1. A target tracking method based on quality and similarity evaluation online template updating is characterized in that: the method comprises the following steps:

s1, generating N incremental templates by amplifying the initial template frame

Establishing a template pool with the size of M;

s2, extracting the characteristics of the template frame and the search frame through the target tracking module, and then obtaining a response score map through convolution responseAccording to the quality evaluation index, the current new template is subjected to

Carrying out quality evaluation;

2. The method of claim 1, wherein the target tracking method comprises the following steps: in the step S1, the target tracking module is used to track the initial time t₀And performing data augmentation on video pictures at all times, performing rotation, translation, scale transformation and inversion operations on a given target according to a target tracking task to obtain templates of different postures of the target, and storing the templates into a template pool with the size of M.

3. The method of claim 2, wherein the target tracking method comprises the following steps: in the step S2, feature extraction is performed on the template frame and the search frame respectively by using the backbone network of the target tracking module according to the provided image data, convolution operation is performed on the obtained feature maps respectively to obtain a classification map and a regression map, and quality evaluation is performed on the classification map.

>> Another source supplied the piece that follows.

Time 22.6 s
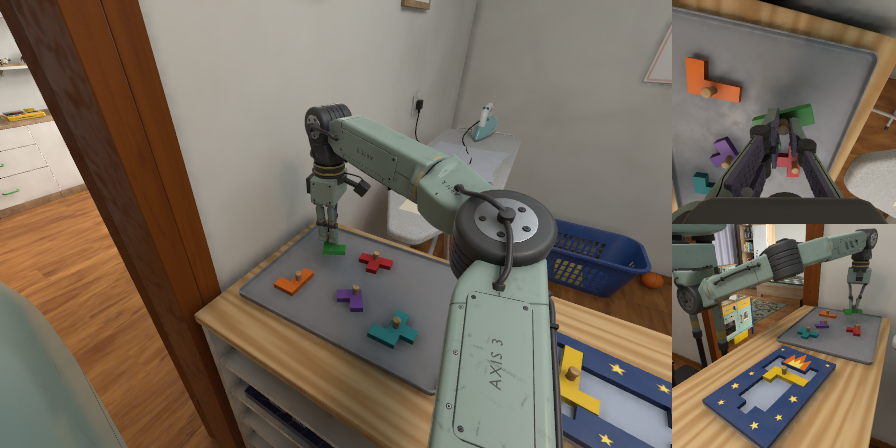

4. The method of claim 3, wherein the target tracking method comprises the following steps: the quality evaluation index calculation formula is as follows:

5. The method of claim 4, wherein the target tracking method based on quality and similarity evaluation online template update comprises: passing the current template in the step S3

wherein

6. The method of claim 5, wherein the target tracking method comprises the following steps: in step S4, all templates in the template pool have different weights, except the initial template, and the other templates are assigned weights according to the distance of the current frame template, where the specific weight assignment formula is as follows:

represent the normalization of subsequent template weights;

the final output template is as follows:

Represented as historical frames.

7. The method of claim 6, wherein the target tracking method comprises the following steps: in step S6, the empty hole convolution layer is four convolutions of 3x3, and the expansion rates thereof are (m, n) ∈ { (1,1), (1,2), (2,1), (2,2) }, and the process of feature fusion may be as follows:

represents a single hole convolution and represents cross-correlation.